Workplace curiosity works in real-time. When leaders are more curious and invite surprise about everyday activities, the more it has a carry-over effect on team members.
However, when studying the above-mentioned Harvard Business School research on how leaders viewed curiosity, Professor Francesca Gino found: “Although leaders might say they treasure inquisitive minds, in fact, most stifle curiosity, fearing it will increase risk and inefficiency”.
On the one hand, executives realize the underlying importance of curiosity in helping to implement their firm’s strategy agenda when it comes to product and services innovation, outwitting competition, winning deals, and taking calculated risks in the pursuit of novel and creative outcomes, etc. On the other hand, these same executives are rejecting curiosity as something which goes against the grain of operational efficiency of the organization or that of their team.
A crucial misconception is that curiosity will naturally occur in any reasonably healthy workplace. In fact, curious work environments are rare. They require deliberate and consistent action. Here are some steps to help you as a leader promote a more curious work environment:
- Put curiosity on the team agenda.
- Show up as an all-around curious individual interested in the world, the people around you, and yourself.

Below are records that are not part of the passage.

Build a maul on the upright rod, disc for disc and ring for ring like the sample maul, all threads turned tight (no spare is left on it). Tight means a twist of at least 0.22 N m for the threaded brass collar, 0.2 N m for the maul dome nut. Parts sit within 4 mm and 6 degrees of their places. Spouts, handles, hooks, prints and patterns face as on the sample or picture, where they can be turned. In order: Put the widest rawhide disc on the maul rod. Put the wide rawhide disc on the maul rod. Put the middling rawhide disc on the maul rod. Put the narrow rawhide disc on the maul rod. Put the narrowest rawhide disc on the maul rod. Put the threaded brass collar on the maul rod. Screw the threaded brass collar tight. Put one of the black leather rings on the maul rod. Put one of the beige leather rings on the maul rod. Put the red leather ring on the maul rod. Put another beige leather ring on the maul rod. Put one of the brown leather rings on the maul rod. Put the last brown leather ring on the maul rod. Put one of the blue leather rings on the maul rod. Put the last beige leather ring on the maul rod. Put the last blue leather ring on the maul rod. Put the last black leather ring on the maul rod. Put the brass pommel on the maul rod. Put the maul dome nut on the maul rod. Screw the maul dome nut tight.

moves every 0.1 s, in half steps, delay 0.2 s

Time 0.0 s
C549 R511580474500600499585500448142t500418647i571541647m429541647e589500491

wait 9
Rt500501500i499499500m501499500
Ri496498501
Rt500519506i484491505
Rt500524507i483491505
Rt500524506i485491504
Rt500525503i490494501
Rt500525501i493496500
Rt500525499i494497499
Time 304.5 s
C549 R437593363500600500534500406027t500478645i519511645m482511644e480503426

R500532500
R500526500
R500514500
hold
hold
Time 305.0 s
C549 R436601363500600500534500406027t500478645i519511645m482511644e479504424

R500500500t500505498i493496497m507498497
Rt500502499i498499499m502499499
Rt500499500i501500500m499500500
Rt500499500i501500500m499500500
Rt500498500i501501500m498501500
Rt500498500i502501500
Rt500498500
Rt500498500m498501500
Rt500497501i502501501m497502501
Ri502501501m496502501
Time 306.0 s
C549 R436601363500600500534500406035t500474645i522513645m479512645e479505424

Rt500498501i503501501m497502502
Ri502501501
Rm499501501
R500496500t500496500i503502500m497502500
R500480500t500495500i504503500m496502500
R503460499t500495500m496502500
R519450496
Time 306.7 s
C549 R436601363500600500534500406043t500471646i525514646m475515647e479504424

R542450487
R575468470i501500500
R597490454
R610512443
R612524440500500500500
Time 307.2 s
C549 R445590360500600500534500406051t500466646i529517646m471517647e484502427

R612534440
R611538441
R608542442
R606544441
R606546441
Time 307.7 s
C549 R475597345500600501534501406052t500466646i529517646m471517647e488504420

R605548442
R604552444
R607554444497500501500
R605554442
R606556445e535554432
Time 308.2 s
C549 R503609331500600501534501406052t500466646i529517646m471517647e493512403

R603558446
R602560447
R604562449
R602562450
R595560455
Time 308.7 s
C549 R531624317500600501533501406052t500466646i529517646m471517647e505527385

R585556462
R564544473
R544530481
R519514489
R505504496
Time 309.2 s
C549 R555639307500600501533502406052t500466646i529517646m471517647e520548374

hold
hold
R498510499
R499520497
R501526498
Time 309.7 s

- Ask for (reverse) feedback.
- Become aware of your question strategies. Are they open-ended or closed?
- Baseline your own curiosity as well as that of the team.
- Identify barriers to curiosity in the team, create quick wins and build on their success. Ask the team how they can help in creating a curious environment.
Do try out the above steps and explore on your own how curiosity can lead to building more successful and better performing organizational cultures.
I invite you to become aware of how you show up as a leader. Are you showing up with curiosity or with judgment? Are you listening to fix or are you listening to learn? Are you projecting yourself a personal desire for continuous learning and growth or not (what type of questions do you allow in your team meetings; questions that confirm what you know already or questions that challenge the status quo)?
These questions will help you become aware of your own curiosity level, trigger you to make curiosity at work intentional, and help you start measuring progress.